In response to an increasing number of applications demanding unprecedented accuracy and precision for beam measurement, Photon Inc. offers two ultra-high precision BeamScan scan heads - models XYPREC and XYGEPREC. These models were developed after rigorous studies into improving and optimizing every tolerance involved in the manufacture of the BeamScan.

After a careful analysis of the available materials and their mechanical properties we concluded that aluminum, which is widely used in lasers and optics instruments, proved to be incapable of the precise machining and metal stability required for an ultra high precision instrument. Of the many materials we examined we found stainless steel proved to be the most appropriate material because of its mechanical stability. Therefore, the first modification was the use of stainless steel. Every component in the high precision head is precisely machined out of ASTM 303 stainless steel.

BeamScan XYPREC and XYGEPREC Scan Heads These precision instruments are for measuring very small beams, as small as a few microns (µm) in diameter. In this region, the ability to control the precise location of the measurement plane becomes critical. Because the depth of focus of a diffraction-limited beam is roughly the beam diameter squared, a 6-µm beam, for example, will have a depth of focus of only 36 µm. Consequently, if the measurement plane is not precisely known, the measurement may not be at the actual waist of the beam, and thus lead to measurement error.

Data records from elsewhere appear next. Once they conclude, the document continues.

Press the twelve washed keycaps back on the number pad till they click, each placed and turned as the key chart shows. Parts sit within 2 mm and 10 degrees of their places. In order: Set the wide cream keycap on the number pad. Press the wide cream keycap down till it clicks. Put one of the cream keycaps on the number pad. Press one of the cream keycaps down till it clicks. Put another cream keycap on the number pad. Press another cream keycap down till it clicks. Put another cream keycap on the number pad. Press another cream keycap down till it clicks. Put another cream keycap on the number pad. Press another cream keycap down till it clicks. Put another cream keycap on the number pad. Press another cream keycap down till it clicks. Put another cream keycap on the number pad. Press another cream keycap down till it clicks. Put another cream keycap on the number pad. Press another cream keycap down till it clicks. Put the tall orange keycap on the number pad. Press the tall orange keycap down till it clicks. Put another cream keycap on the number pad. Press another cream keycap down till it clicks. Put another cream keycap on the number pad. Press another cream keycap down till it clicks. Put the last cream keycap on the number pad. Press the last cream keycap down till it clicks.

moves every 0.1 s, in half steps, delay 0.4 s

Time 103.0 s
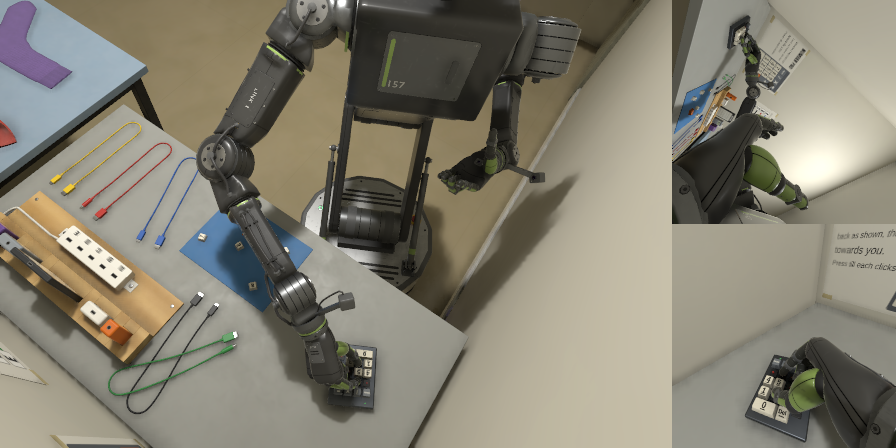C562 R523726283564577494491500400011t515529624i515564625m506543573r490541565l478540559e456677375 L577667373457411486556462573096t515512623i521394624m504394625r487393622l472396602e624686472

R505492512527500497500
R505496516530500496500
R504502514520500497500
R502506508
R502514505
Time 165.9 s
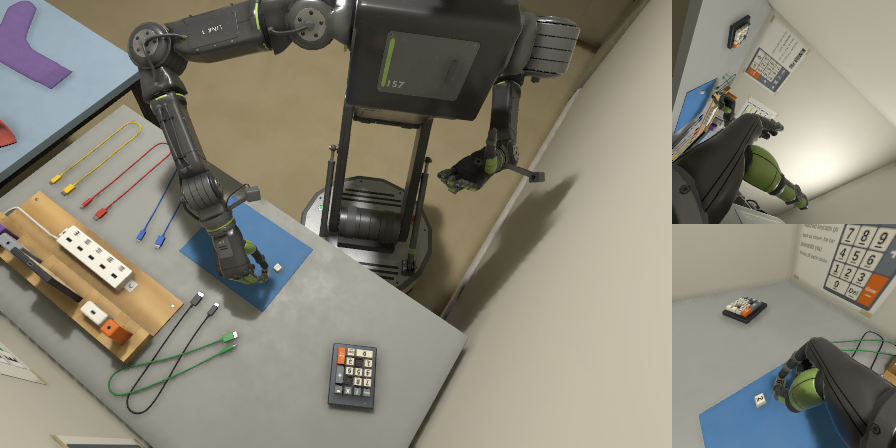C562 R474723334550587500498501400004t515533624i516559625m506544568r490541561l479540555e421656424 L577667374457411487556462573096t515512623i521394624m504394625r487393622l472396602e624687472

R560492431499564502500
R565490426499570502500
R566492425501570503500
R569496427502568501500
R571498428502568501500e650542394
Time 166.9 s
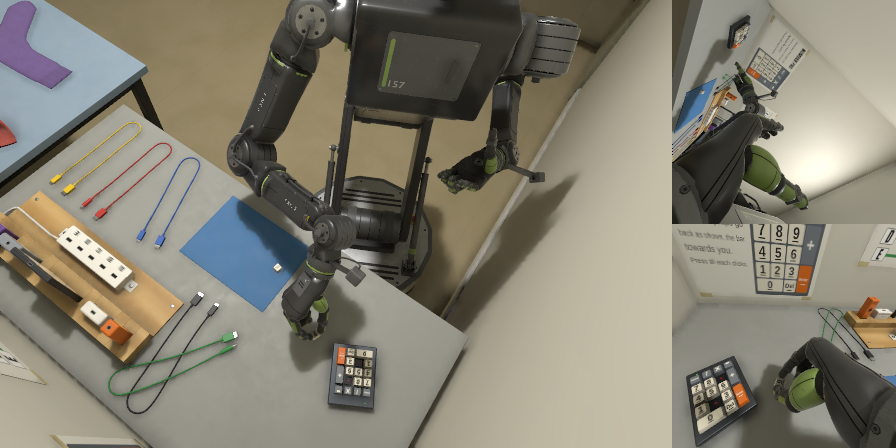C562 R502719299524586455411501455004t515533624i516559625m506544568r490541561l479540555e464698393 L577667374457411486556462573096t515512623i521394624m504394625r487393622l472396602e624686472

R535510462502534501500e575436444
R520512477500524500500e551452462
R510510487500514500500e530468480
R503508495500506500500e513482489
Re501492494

Photon conducted a comprehensive examination of the optimum way to improve the precise location of the measurement plane and the level of confidence in that location. This task was additionally complex because six different mechanical tolerances contributed to the measurement: axial distance to the slit; axial difference between the X and the Y slit; motor jitter; perpendicular positioning of the rotating hub and the precise mounting of the slits. To achieve the highest possible precision, these tolerances had to be reduced to an absolute minimum.

The dimensions that are measured and controlled are as follows:

• Stainless steel drum is hand lapped until the X and the Y slit planes are flat, parallel and symmetric about the central axis of the hub to better than 2.5 µm.
• Slit selection and installation is precisely controlled. We start with two matched slits and we mount the slits so as to have a negligible effect on the measurement plane.
• Motor mount parallelism to datum plane.
• Motor barrel to motor mount interface.
• Motor shaft centering and parallelism to the motor barrel.
• Motor shaft to rotating drum interface.

The result is a scan head where the measurement plane is controlled to an absolute dimension of better than 7 µm or optionally 3.8 µm. This instrument is then measured on a coordinate measuring machine (CMM) where the actual distance from the measurement plane to the datum is measured and reported. The CMM has an absolute accuracy of 2.5 µm. Therefore, the measurement plane is known to within ±5 µm or optionally ±3 µm.

The Problem:
A scan head with uncontrolled tolerances can produce angular errors. Over the 3.5 mm slit height, the maximum error could be 50 µm between Datum 1 and Datum 2.